Insbesondere die Nationalspieler des FC Bayern haben in den letzten Jahren kurz vor einem großen Ziel bittere Erfahrungen gemacht: zwei Halbfinal-Niederlagen mit der Nationalelf, zwei verlorene Champions-League-Endspiele mit dem Verein - das zehrt an den Nerven. "Wenn du dreimal verlierst, hast du den Loser-Stempel drauf", sagt Müller. Genervt und dünnhäutig reagiert auch Schweinsteiger auf die ständigen Nachfragen und den Vergleich mit dem früheren Nationalmannschafts-Kapitän Michael Ballack, der seine Karriere als "Unvollendeter" beendet hat. "Wenn ich keinen internationalen Titel hole, sterbe ich auch nicht früher", sagt Schweinsteiger.

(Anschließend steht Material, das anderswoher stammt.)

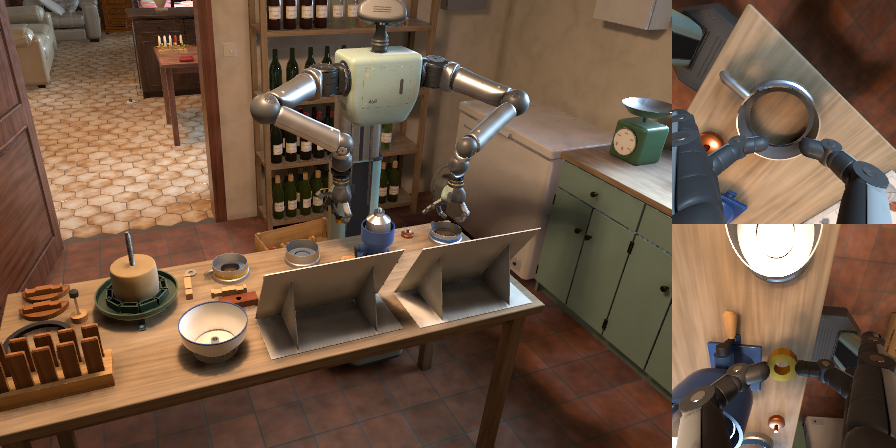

Auch die Dortmunder werden immer sensibler, je näher es auf das Finale zugeht. Anders als ursprünglich geplant fanden und finden die letzten Trainingseinheiten unter Ausschluss der Öffentlichkeit statt. Der Medienrummel um Mario Götze und seine Verletzung hatte alle Dimensionen gesprengt. Nach seiner Absage ist das große Finale um eine Attraktion ärmer: Mit Argusaugen hätten die 86 000 Zuschauer im Wembley Stadion und die vielen Millionen Fans an den Bildschirmen beobachtet, wie sich der 20-Jährige gegen sein künftiges Team präsentiert hätte. Eine ähnliche Konstellation hatte es 1984 beim Wechsel von Lothar Matthäus von Borussia Mönchengladbach zum FC Bayern gegeben. In seinem letzten Spiel für den alten Club war Matthäus im Elfmeterschießen des DFB-Pokalfinales gescheitert - und Gladbach hatte verloren.

Nun fährt Götze lediglich als Daumendrücker für die Borussia nach London. In der zentralen Mittelfeld-Position wird er vermutlich durch Marco Reus ersetzt. Sicher ist mittlerweile der Einsatz von Abwehrchef Mats Hummels. BVB-Rechtsverteidiger Lukasz Piszczek muss sich nach dem Finale an der Hüfte operieren lassen und wird fünf Monate ausfallen.

Bei aller Freude über das erste rein deutsche Europapokal-Endspiel: Noch ist der viel beschworene Machtwechsel im europäischen Fußball eher eine Momentaufnahme denn ein Faktum. In der Europa League haben sich deutsche Teams in dieser Saison nicht gerade mit Ruhm bekleckert. Die Nationalteams und Vereine aus Spanien, Italien und England werden Schweinsteiger und Co. das Leben in den nächsten Jahren schwer genug machen.